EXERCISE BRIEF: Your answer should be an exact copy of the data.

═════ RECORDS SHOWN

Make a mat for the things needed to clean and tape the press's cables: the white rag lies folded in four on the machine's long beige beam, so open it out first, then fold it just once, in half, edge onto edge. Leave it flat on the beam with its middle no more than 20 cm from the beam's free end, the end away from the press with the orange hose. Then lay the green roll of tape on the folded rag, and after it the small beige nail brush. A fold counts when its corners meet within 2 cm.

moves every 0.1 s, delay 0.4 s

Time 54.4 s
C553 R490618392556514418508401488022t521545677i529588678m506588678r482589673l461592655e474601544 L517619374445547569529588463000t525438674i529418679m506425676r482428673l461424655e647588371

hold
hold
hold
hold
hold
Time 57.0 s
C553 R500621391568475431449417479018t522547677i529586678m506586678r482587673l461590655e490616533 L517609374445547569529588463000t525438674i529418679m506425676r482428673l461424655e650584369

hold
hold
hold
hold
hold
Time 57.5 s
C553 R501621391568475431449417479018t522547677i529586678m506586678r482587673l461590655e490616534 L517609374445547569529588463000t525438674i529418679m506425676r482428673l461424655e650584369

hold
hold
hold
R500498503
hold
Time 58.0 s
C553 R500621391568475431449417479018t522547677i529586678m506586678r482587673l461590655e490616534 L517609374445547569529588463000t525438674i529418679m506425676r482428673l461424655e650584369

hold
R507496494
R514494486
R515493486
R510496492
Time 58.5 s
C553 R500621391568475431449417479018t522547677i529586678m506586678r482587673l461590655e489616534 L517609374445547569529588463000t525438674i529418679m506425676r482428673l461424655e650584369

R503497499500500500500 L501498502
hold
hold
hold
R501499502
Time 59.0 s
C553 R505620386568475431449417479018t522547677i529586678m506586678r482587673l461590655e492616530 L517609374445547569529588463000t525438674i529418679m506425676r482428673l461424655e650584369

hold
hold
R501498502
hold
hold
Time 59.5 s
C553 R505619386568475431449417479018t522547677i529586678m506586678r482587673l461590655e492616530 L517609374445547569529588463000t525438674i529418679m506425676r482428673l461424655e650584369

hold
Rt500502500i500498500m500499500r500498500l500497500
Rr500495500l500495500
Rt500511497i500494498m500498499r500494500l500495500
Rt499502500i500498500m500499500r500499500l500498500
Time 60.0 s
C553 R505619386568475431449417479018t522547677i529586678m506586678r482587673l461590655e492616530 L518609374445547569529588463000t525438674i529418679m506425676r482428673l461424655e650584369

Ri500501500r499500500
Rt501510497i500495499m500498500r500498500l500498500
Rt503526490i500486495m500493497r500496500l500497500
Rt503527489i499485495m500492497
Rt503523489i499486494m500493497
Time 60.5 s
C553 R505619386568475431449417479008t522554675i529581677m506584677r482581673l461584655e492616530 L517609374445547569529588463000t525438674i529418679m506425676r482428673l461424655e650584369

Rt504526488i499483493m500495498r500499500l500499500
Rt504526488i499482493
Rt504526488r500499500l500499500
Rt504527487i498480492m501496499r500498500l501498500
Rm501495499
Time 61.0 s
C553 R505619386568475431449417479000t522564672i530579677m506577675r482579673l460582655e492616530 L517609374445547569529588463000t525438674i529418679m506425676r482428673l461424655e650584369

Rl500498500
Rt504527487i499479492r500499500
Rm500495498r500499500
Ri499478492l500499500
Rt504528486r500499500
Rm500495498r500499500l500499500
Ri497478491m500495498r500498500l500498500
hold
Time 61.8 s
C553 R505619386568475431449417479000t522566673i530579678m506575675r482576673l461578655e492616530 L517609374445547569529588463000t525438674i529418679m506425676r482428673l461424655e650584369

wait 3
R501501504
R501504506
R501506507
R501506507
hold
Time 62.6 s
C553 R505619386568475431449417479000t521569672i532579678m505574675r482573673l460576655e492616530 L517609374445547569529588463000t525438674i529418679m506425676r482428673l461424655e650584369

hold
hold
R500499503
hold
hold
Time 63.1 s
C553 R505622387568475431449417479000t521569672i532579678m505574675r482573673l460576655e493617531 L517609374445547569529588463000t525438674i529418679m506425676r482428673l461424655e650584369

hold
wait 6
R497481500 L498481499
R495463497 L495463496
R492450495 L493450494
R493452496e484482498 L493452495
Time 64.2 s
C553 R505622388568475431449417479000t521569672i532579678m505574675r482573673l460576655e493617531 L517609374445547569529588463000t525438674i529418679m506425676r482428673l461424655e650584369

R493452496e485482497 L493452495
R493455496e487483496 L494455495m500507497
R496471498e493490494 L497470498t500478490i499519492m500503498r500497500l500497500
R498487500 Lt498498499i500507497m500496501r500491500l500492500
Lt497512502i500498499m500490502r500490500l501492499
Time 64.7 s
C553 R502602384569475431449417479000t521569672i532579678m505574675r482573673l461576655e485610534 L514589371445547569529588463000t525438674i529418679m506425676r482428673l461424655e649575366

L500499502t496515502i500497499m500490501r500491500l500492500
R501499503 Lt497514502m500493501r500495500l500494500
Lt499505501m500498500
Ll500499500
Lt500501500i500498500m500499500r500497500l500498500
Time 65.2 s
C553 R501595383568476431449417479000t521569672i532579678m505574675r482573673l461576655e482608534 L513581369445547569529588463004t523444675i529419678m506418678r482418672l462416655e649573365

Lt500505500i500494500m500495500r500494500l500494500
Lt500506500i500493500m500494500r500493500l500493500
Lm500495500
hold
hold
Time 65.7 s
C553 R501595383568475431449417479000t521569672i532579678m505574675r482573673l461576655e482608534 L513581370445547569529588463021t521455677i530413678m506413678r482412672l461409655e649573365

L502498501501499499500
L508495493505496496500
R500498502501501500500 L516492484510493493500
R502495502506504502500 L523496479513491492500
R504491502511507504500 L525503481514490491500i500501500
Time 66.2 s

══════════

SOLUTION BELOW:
Make a mat for the things needed to clean and tape the press's cables: the white rag lies folded in four on the machine's long beige beam, so open it out first, then fold it just once, in half, edge onto edge. Leave it flat on the beam with its middle no more than 20 cm from the beam's free end, the end away from the press with the orange hose. Then lay the green roll of tape on the folded rag, and after it the small beige nail brush. A fold counts when its corners meet within 2 cm.

moves every 0.1 s, delay 0.4 s

Time 54.4 s
C553 R490618392556514418508401488022t521545677i529588678m506588678r482589673l461592655e474601544 L517619374445547569529588463000t525438674i529418679m506425676r482428673l461424655e647588371

hold
hold
hold
hold
hold
Time 57.0 s
C553 R500621391568475431449417479018t522547677i529586678m506586678r482587673l461590655e490616533 L517609374445547569529588463000t525438674i529418679m506425676r482428673l461424655e650584369

hold
hold
hold
hold
hold
Time 57.5 s
C553 R501621391568475431449417479018t522547677i529586678m506586678r482587673l461590655e490616534 L517609374445547569529588463000t525438674i529418679m506425676r482428673l461424655e650584369

hold
hold
hold
R500498503
hold
Time 58.0 s
C553 R500621391568475431449417479018t522547677i529586678m506586678r482587673l461590655e490616534 L517609374445547569529588463000t525438674i529418679m506425676r482428673l461424655e650584369

hold
R507496494
R514494486
R515493486
R510496492
Time 58.5 s
C553 R500621391568475431449417479018t522547677i529586678m506586678r482587673l461590655e489616534 L517609374445547569529588463000t525438674i529418679m506425676r482428673l461424655e650584369

R503497499500500500500 L501498502
hold
hold
hold
R501499502
Time 59.0 s
C553 R505620386568475431449417479018t522547677i529586678m506586678r482587673l461590655e492616530 L517609374445547569529588463000t525438674i529418679m506425676r482428673l461424655e650584369

hold
hold
R501498502
hold
hold
Time 59.5 s
C553 R505619386568475431449417479018t522547677i529586678m506586678r482587673l461590655e492616530 L517609374445547569529588463000t525438674i529418679m506425676r482428673l461424655e650584369

hold
Rt500502500i500498500m500499500r500498500l500497500
Rr500495500l500495500
Rt500511497i500494498m500498499r500494500l500495500
Rt499502500i500498500m500499500r500499500l500498500
Time 60.0 s
C553 R505619386568475431449417479018t522547677i529586678m506586678r482587673l461590655e492616530 L518609374445547569529588463000t525438674i529418679m506425676r482428673l461424655e650584369

Ri500501500r499500500
Rt501510497i500495499m500498500r500498500l500498500
Rt503526490i500486495m500493497r500496500l500497500
Rt503527489i499485495m500492497
Rt503523489i499486494m500493497
Time 60.5 s
C553 R505619386568475431449417479008t522554675i529581677m506584677r482581673l461584655e492616530 L517609374445547569529588463000t525438674i529418679m506425676r482428673l461424655e650584369

Rt504526488i499483493m500495498r500499500l500499500
Rt504526488i499482493
Rt504526488r500499500l500499500
Rt504527487i498480492m501496499r500498500l501498500
Rm501495499
Time 61.0 s
C553 R505619386568475431449417479000t522564672i530579677m506577675r482579673l460582655e492616530 L517609374445547569529588463000t525438674i529418679m506425676r482428673l461424655e650584369

Rl500498500
Rt504527487i499479492r500499500
Rm500495498r500499500
Ri499478492l500499500
Rt504528486r500499500
Rm500495498r500499500l500499500
Ri497478491m500495498r500498500l500498500
hold
Time 61.8 s
C553 R505619386568475431449417479000t522566673i530579678m506575675r482576673l461578655e492616530 L517609374445547569529588463000t525438674i529418679m506425676r482428673l461424655e650584369

wait 3
R501501504
R501504506
R501506507
R501506507
hold
Time 62.6 s
C553 R505619386568475431449417479000t521569672i532579678m505574675r482573673l460576655e492616530 L517609374445547569529588463000t525438674i529418679m506425676r482428673l461424655e650584369

hold
hold
R500499503
hold
hold
Time 63.1 s
C553 R505622387568475431449417479000t521569672i532579678m505574675r482573673l460576655e493617531 L517609374445547569529588463000t525438674i529418679m506425676r482428673l461424655e650584369

hold
wait 6
R497481500 L498481499
R495463497 L495463496
R492450495 L493450494
R493452496e484482498 L493452495
Time 64.2 s
C553 R505622388568475431449417479000t521569672i532579678m505574675r482573673l460576655e493617531 L517609374445547569529588463000t525438674i529418679m506425676r482428673l461424655e650584369

R493452496e485482497 L493452495
R493455496e487483496 L494455495m500507497
R496471498e493490494 L497470498t500478490i499519492m500503498r500497500l500497500
R498487500 Lt498498499i500507497m500496501r500491500l500492500
Lt497512502i500498499m500490502r500490500l501492499
Time 64.7 s
C553 R502602384569475431449417479000t521569672i532579678m505574675r482573673l461576655e485610534 L514589371445547569529588463000t525438674i529418679m506425676r482428673l461424655e649575366

L500499502t496515502i500497499m500490501r500491500l500492500
R501499503 Lt497514502m500493501r500495500l500494500
Lt499505501m500498500
Ll500499500
Lt500501500i500498500m500499500r500497500l500498500
Time 65.2 s
C553 R501595383568476431449417479000t521569672i532579678m505574675r482573673l461576655e482608534 L513581369445547569529588463004t523444675i529419678m506418678r482418672l462416655e649573365

Lt500505500i500494500m500495500r500494500l500494500
Lt500506500i500493500m500494500r500493500l500493500
Lm500495500
hold
hold
Time 65.7 s
C553 R501595383568475431449417479000t521569672i532579678m505574675r482573673l461576655e482608534 L513581370445547569529588463021t521455677i530413678m506413678r482412672l461409655e649573365

L502498501501499499500
L508495493505496496500
R500498502501501500500 L516492484510493493500
R502495502506504502500 L523496479513491492500
R504491502511507504500 L525503481514490491500i500501500
Time 66.2 s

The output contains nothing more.